Вскоре пришла телеграмма о том, что бабушка очень плоха и не встает с постели. Раньше с ней ничего подобного не случалось. Тетя Цзюньин убедила меня вернуться домой, чтобы ухаживать за бабушкой. Мы с Сяофаном ближайшим поездом выехали в Чэнду.
Бабушке должно было исполниться шестьдесят, и ее стойкость в конце концов отступила перед болью. Колющая боль бродила по всему телу, сходясь к ушам. Врачи в поликлинике нашего блока считали, что, возможно, это нервы, и что единственное лекарство — хорошее настроение. Я отвезла ее в больницу в получасе ходьбы от Метеоритной улицы.
Новых хозяев жизни, ездящих на автомобилях с шоферами, мало заботило существование простых людей. Автобусы в Чэнду не ходили, потому что не имели большого значения для революции, а велорикш запретили, потому что это была эксплуатация человека человеком. Из — за сильной боли бабушка не могла идти. Пришлось усадить ее на багажник велосипеда, покрытый подушкой, и попросить держаться за сиденье. Я толкала велосипед, Сяохэй поддерживал ее, а Сяофан сидел на раме.
Больница все еще работала благодаря профессионализму и жертвенности некоторых сотрудников. На кирпичных стенах красовались огромные лозунги, написанные их более воинственными коллегами, где разоблачались те, кто «использует работу для подавления революции» — таково было стандартное обвинение в адрес людей, не переставших трудиться. У принимавшего нас врача дергались веки, под глазами залегли глубокие тени, видимо, вследствие крайнего утомления: пациенты шли толпами, нервы были напряжены — боялись политических нападок. Больница не могла вместить поток угрюмых мужчин и женщин с синяками на лицах, кое — кто лежал на носилках со сломанными ребрами — все это были жертвы «митингов борьбы».

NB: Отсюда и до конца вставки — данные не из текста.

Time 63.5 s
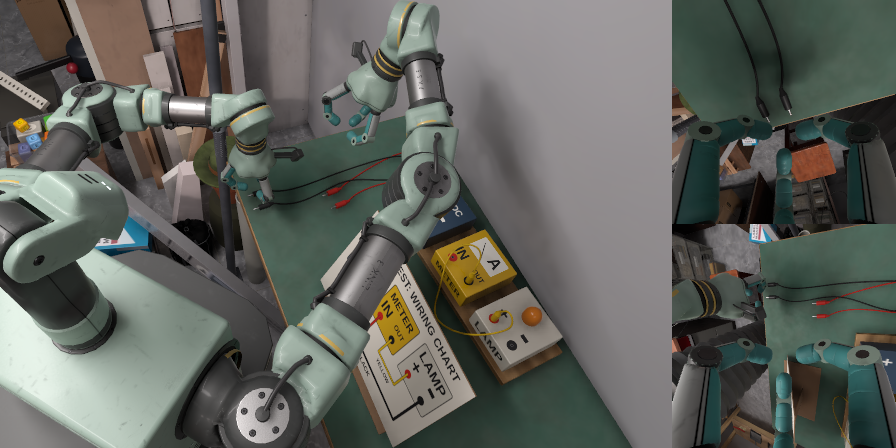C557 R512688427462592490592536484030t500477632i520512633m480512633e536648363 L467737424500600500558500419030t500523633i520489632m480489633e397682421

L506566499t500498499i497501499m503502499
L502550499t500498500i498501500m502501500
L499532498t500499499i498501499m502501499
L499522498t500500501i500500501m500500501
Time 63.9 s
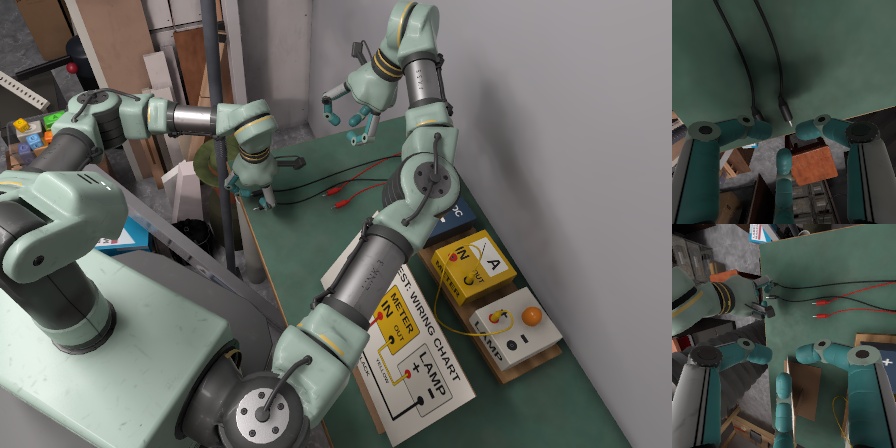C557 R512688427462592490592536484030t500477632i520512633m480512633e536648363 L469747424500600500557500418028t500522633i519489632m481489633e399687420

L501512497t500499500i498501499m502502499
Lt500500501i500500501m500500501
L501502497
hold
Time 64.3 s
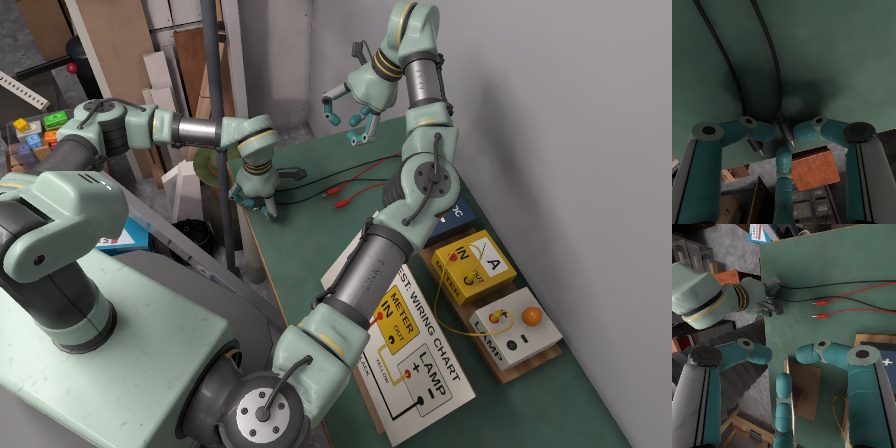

Никто из врачей не мог понять, что происходит с бабушкой. Не было ни рентгеновского аппарата, ни какого — либо другого оборудования, чтобы всерьез ее обследовать, — все было сломано. Бабушке дали болеутоляющее, оно не помогло, и ее положили в больницу. Палаты были переполнены, кровати стояли и в коридоре. Несколько медсестер, носившихся между больными, явно не справлялись с таким объемом работы, и я решила остаться с бабушкой.
Я принесла из дома посуду, чтобы готовить для нее, а также бамбуковый матрас, который расстелила под ее кроватью. Ночью, просыпаясь от стонов, я вылезала из — под тонкого покрывала и делала ей массаж, на время облегчавший боль. Под кроватью особенно сильно ощущался смрад — все вокруг пропахло мочой. Рядом с каждой кроватью стоял ночной горшок. Бабушка была крайне чистоплотна и даже по ночам упорно добиралась до туалета, находившегося в конце коридора. Но остальные пациенты не осложняли себе жизнь, а горшки часто не опорожнялись сутками. Сестры были слишком перегружены, чтобы следить за подобными мелочами.